Original Article
What matters when generative artificial intelligence enters the clinic: a clinician-centered evaluation of ChatGPT, Gemini and Copilot in radiation oncology
Abstract
Background: Generative artificial intelligence (GenAI), particularly large language models (LLMs), promises to revolutionize healthcare, yet their practical utility in clinical settings remains uncertain. To date, LLMs have largely been evaluated using algorithm-centered benchmarks that are generally tailored for engineering, not clinical practice. This study pioneers LLM utility in radiation oncology (RO) by introducing a provider-centered approach using ecologically situated use cases and develops a novel evaluation framework focused on clinical safety and usability.

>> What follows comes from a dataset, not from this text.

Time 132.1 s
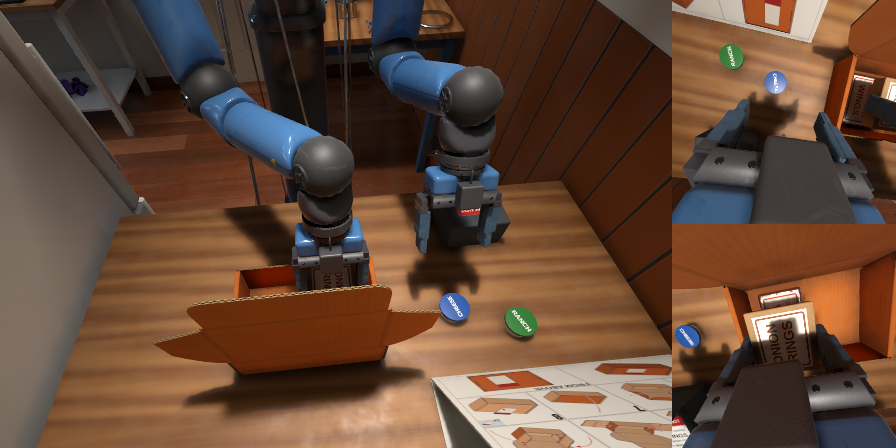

Methods: Four ecologically situated use cases [Letter of Medical Necessity (LOMN) generation, radiology report summarization, consult note summarization, medical decision-making (MDM)] were identified through provider needs assessment. Three publicly available commercial LLMs (ChatGPT, Google Gemini, Microsoft Copilot) were evaluated using de-identified clinical data. A multidisciplinary team of AI experts and RO physicians (ROPs) developed customized, multi-dimensional evaluation measures focusing on safety and usability. ROPs assessed LLM outputs against these measures using standardized prompts. The evaluation was repeated after 6 months to validate measure robustness.
Results: No single LLM excelled across all tasks. ChatGPT performed best overall in readability and minimizing hallucinations, scoring in the highest tier across most use cases. Gemini showed strengths in lay-friendliness but exhibited greater variability across dimensions. Copilot led in citation accuracy yet consistently scored lower in readability. LLMs performed adequately for summarization tasks (averaging ≥4/5 on accuracy) but outputs for complex tasks like MDM scored notably lower, often requiring significant verification.
Conclusions: These commercially available LLMs (ChatGPT, Gemini, Copilot) exhibit variable performance and require substantial human oversight for safe application in RO. They are not currently suitable for autonomous clinical use, primarily due to concerns regarding reliability and the burden of verification. This study offers ecologically situated use cases and pioneers a validated, provider-centered framework to guide LLM evaluation, and guiding realistic assessment for their use in clinical workflows.